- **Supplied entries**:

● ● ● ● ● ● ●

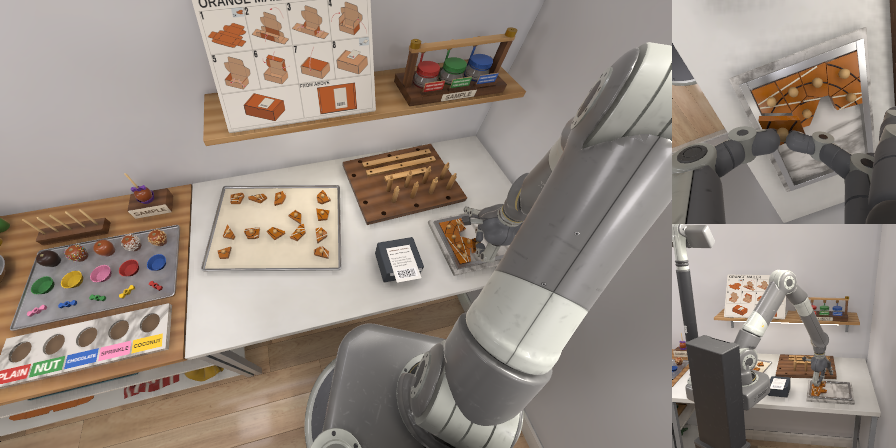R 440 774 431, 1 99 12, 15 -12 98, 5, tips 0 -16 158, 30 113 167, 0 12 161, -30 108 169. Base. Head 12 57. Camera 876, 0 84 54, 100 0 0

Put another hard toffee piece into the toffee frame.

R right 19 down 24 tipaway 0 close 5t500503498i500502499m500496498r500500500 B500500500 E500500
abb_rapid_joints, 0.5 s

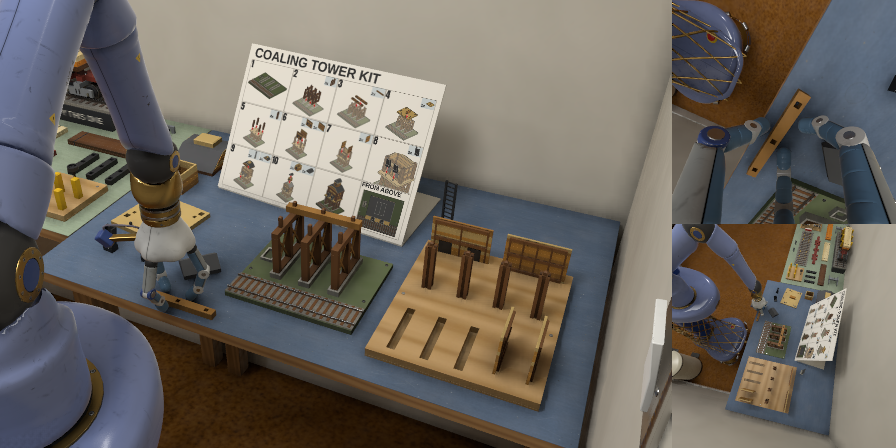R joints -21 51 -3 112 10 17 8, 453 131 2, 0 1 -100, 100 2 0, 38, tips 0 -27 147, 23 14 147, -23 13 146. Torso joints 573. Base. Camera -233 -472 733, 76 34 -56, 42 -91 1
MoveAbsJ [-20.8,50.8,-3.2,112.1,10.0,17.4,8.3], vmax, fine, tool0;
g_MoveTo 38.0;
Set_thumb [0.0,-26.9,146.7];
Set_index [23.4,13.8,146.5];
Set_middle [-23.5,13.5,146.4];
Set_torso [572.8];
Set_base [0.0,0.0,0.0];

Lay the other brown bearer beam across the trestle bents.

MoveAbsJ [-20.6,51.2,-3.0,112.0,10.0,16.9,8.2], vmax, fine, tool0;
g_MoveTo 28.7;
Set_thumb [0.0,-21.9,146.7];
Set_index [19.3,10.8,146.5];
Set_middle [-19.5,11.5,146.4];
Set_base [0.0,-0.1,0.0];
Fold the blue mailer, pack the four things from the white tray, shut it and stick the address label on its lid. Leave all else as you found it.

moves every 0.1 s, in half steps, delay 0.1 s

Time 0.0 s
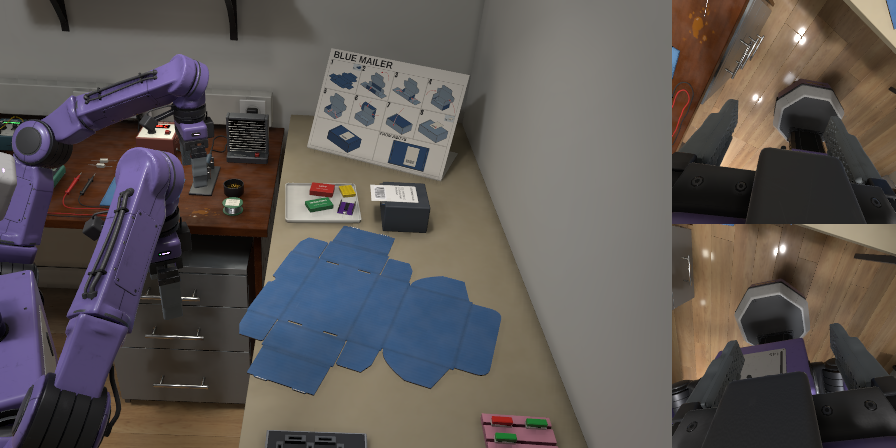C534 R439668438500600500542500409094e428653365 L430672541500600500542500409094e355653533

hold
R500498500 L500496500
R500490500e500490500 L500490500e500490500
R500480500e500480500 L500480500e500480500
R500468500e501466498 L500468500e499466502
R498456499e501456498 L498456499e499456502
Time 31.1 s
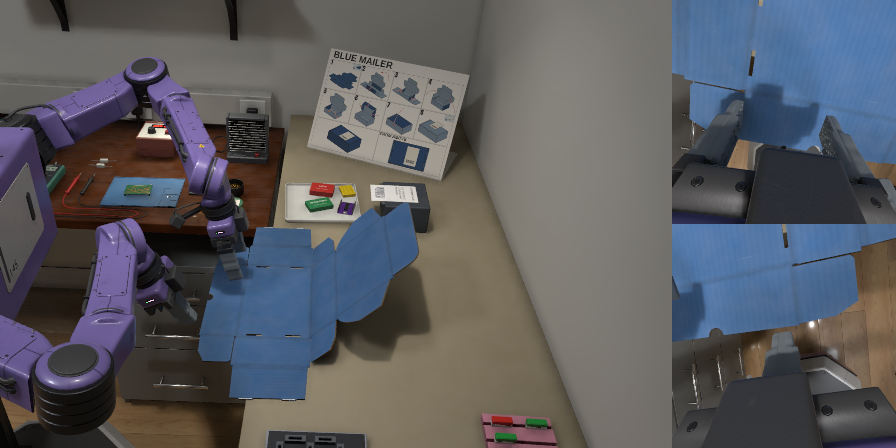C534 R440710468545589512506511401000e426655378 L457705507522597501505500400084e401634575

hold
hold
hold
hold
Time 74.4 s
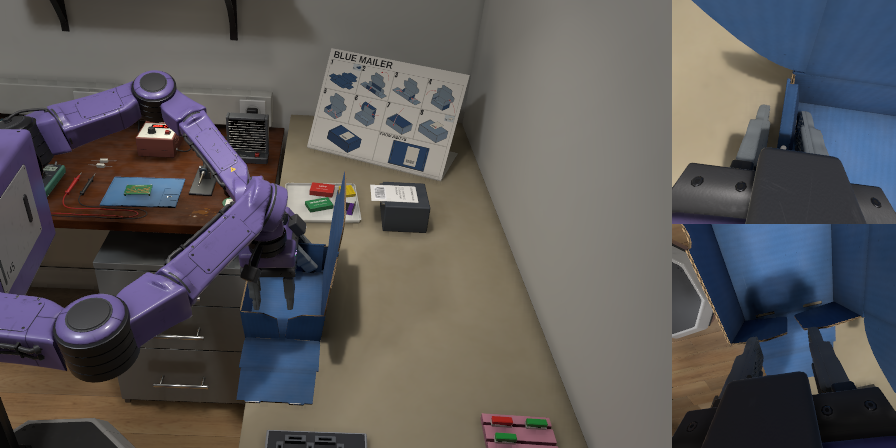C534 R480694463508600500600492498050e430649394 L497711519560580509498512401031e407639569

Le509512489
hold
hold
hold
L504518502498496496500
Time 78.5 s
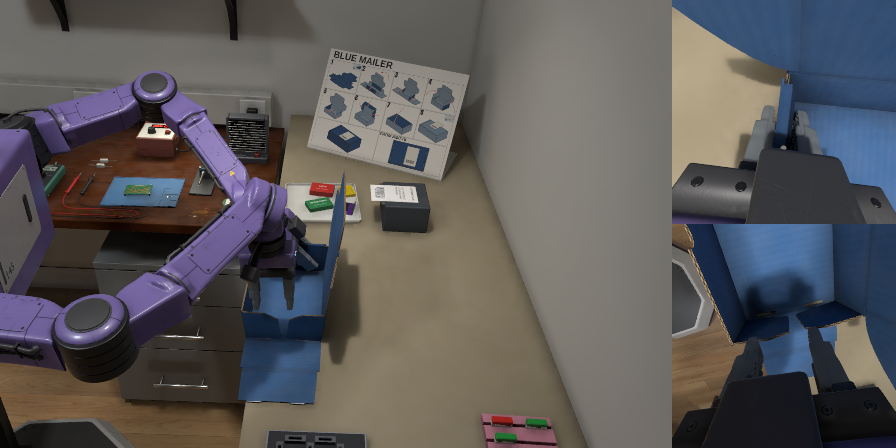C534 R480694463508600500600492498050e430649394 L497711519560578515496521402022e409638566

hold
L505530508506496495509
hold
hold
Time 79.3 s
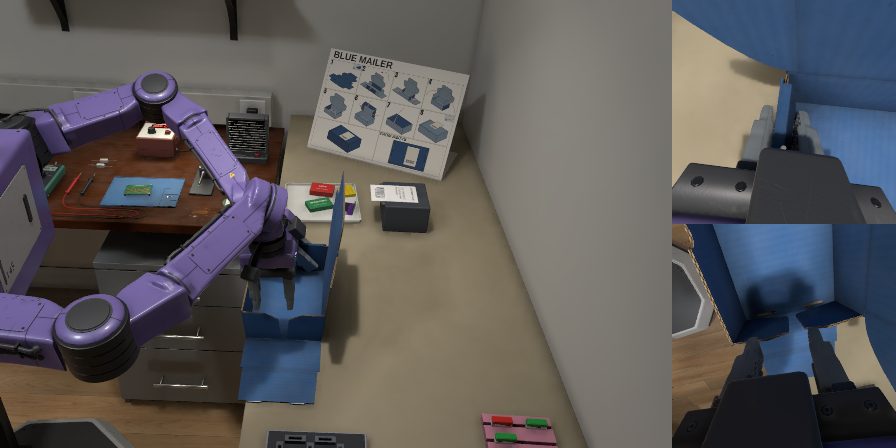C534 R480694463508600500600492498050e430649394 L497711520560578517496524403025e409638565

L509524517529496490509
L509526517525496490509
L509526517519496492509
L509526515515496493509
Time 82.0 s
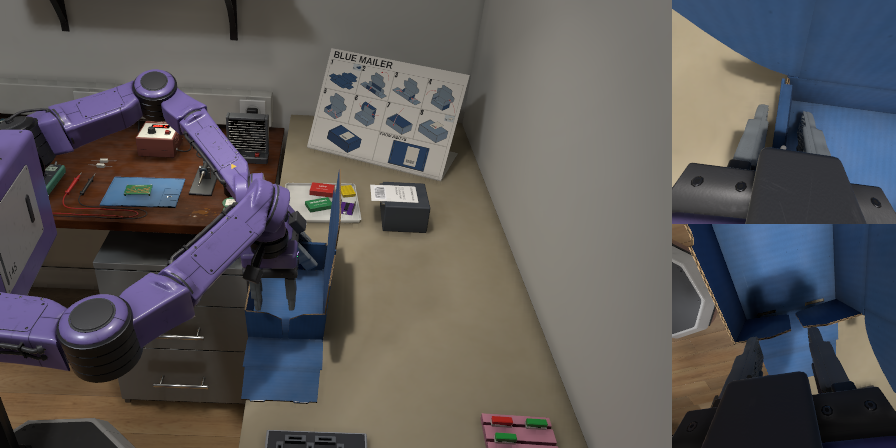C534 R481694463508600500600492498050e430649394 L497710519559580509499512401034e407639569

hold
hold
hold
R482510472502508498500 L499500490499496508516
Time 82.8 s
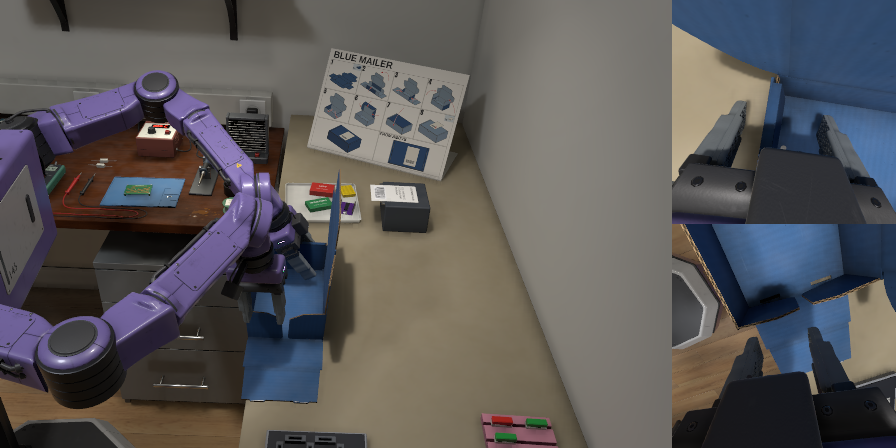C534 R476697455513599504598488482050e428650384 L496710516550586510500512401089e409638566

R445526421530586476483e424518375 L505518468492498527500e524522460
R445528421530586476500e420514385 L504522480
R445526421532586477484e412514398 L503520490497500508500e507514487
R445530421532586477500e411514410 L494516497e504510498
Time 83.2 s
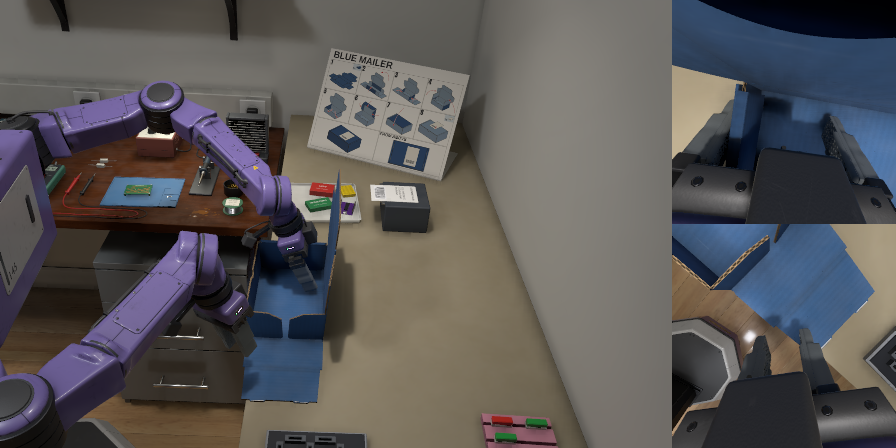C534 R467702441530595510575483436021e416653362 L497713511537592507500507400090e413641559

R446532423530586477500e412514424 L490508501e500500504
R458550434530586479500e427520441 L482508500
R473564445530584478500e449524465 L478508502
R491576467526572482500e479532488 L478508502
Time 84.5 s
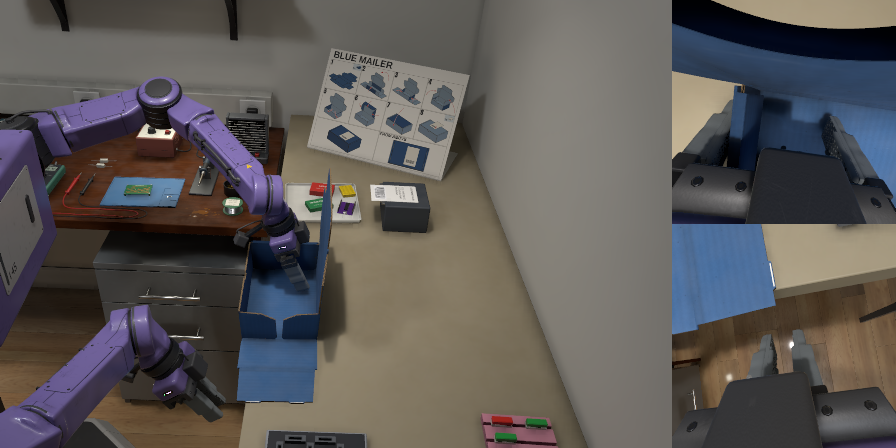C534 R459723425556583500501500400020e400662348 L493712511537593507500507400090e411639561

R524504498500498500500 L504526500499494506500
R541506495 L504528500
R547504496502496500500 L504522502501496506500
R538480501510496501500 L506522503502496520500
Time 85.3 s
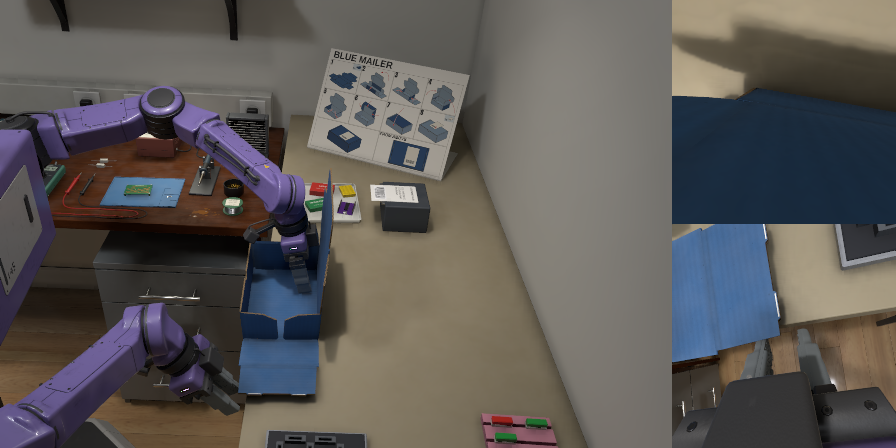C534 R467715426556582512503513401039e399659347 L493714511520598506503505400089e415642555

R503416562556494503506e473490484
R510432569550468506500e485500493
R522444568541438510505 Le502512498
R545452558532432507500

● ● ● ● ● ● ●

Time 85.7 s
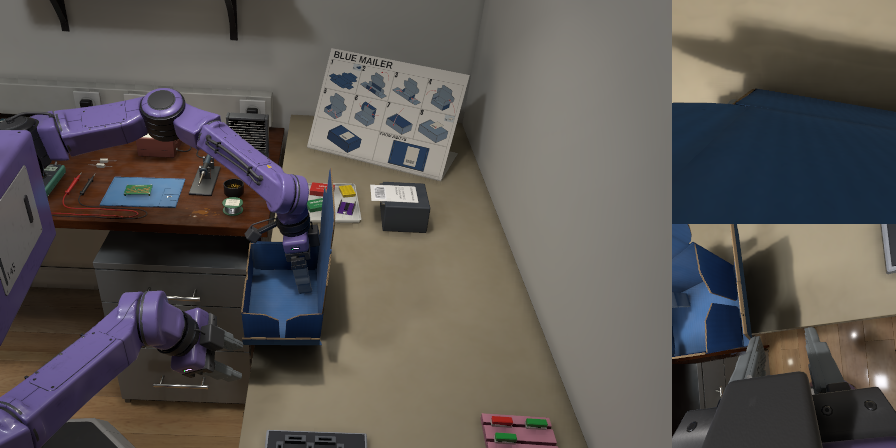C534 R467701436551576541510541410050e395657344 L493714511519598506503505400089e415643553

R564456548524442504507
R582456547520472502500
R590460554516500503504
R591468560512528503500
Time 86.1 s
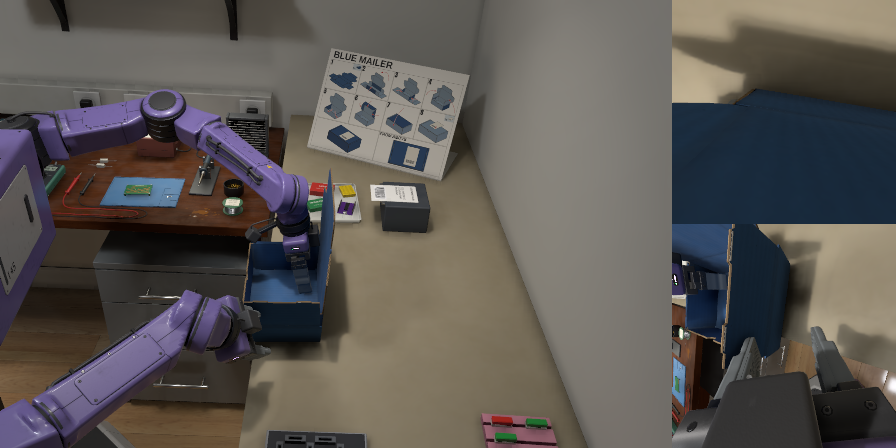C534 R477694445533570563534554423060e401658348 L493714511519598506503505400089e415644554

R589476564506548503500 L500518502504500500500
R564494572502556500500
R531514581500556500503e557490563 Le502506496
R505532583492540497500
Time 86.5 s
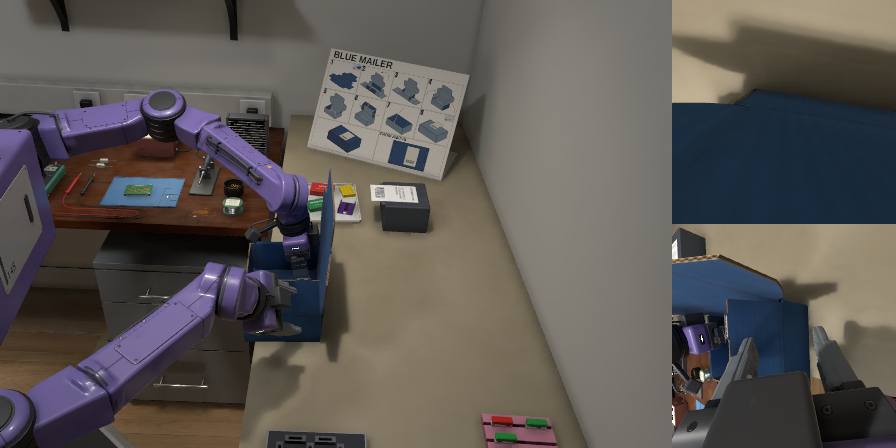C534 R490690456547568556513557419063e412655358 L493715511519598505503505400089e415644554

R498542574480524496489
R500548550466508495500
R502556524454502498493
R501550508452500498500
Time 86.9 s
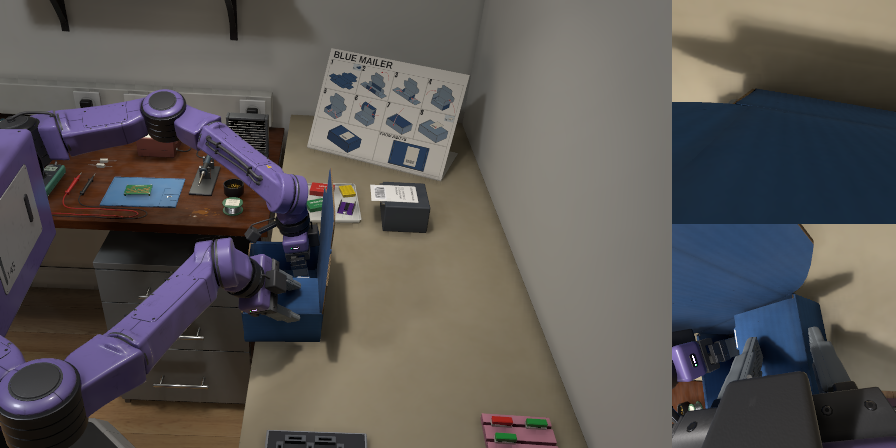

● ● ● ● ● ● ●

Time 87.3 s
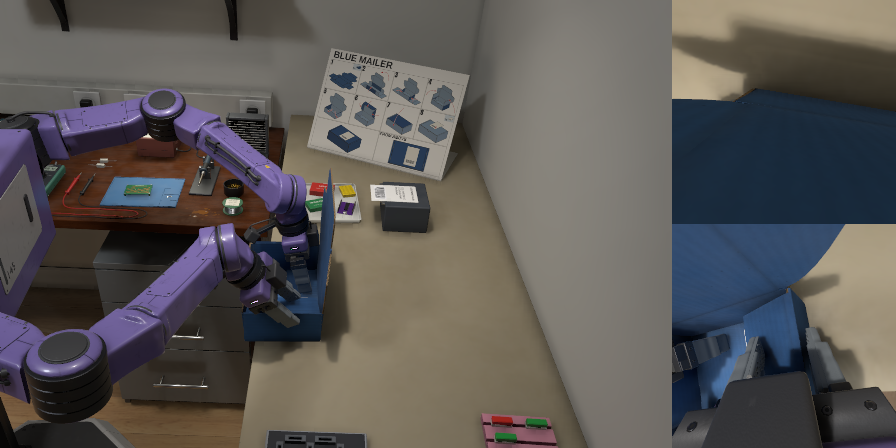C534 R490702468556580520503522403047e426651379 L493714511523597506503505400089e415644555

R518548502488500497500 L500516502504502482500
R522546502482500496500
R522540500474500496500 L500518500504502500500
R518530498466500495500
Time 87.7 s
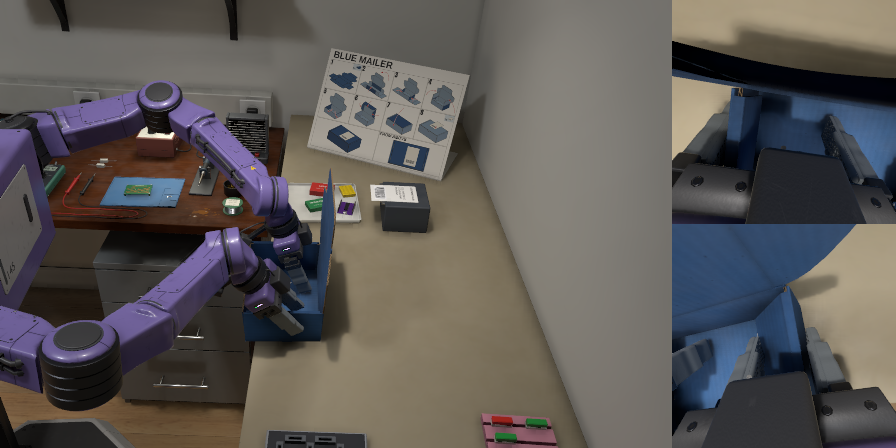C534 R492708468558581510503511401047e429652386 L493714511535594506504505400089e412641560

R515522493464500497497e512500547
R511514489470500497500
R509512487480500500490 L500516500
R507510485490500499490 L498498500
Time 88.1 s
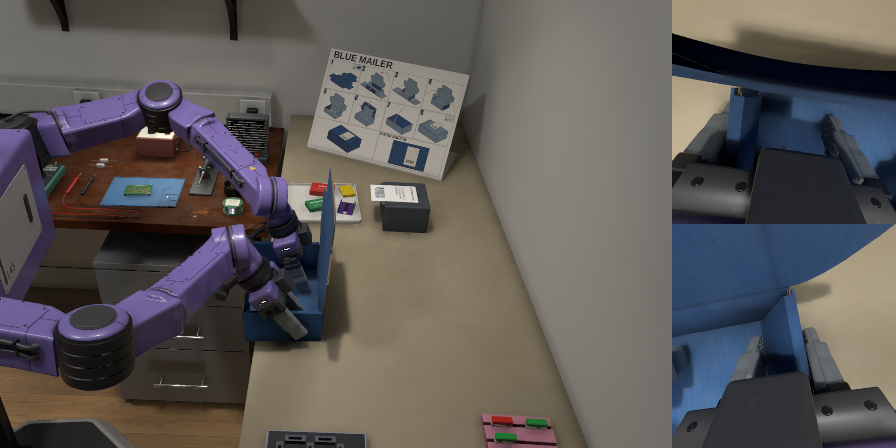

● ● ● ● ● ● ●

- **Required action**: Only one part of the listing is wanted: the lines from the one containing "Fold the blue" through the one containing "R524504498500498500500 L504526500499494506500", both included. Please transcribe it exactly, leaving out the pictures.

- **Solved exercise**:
Fold the blue mailer, pack the four things from the white tray, shut it and stick the address label on its lid. Leave all else as you found it.

moves every 0.1 s, in half steps, delay 0.1 s

Time 0.0 s
C534 R439668438500600500542500409094e428653365 L430672541500600500542500409094e355653533

hold
R500498500 L500496500
R500490500e500490500 L500490500e500490500
R500480500e500480500 L500480500e500480500
R500468500e501466498 L500468500e499466502
R498456499e501456498 L498456499e499456502
Time 31.1 s
C534 R440710468545589512506511401000e426655378 L457705507522597501505500400084e401634575

hold
hold
hold
hold
Time 74.4 s
C534 R480694463508600500600492498050e430649394 L497711519560580509498512401031e407639569

Le509512489
hold
hold
hold
L504518502498496496500
Time 78.5 s
C534 R480694463508600500600492498050e430649394 L497711519560578515496521402022e409638566

hold
L505530508506496495509
hold
hold
Time 79.3 s
C534 R480694463508600500600492498050e430649394 L497711520560578517496524403025e409638565

L509524517529496490509
L509526517525496490509
L509526517519496492509
L509526515515496493509
Time 82.0 s
C534 R481694463508600500600492498050e430649394 L497710519559580509499512401034e407639569

hold
hold
hold
R482510472502508498500 L499500490499496508516
Time 82.8 s
C534 R476697455513599504598488482050e428650384 L496710516550586510500512401089e409638566

R445526421530586476483e424518375 L505518468492498527500e524522460
R445528421530586476500e420514385 L504522480
R445526421532586477484e412514398 L503520490497500508500e507514487
R445530421532586477500e411514410 L494516497e504510498
Time 83.2 s
C534 R467702441530595510575483436021e416653362 L497713511537592507500507400090e413641559

R446532423530586477500e412514424 L490508501e500500504
R458550434530586479500e427520441 L482508500
R473564445530584478500e449524465 L478508502
R491576467526572482500e479532488 L478508502
Time 84.5 s
C534 R459723425556583500501500400020e400662348 L493712511537593507500507400090e411639561

R524504498500498500500 L504526500499494506500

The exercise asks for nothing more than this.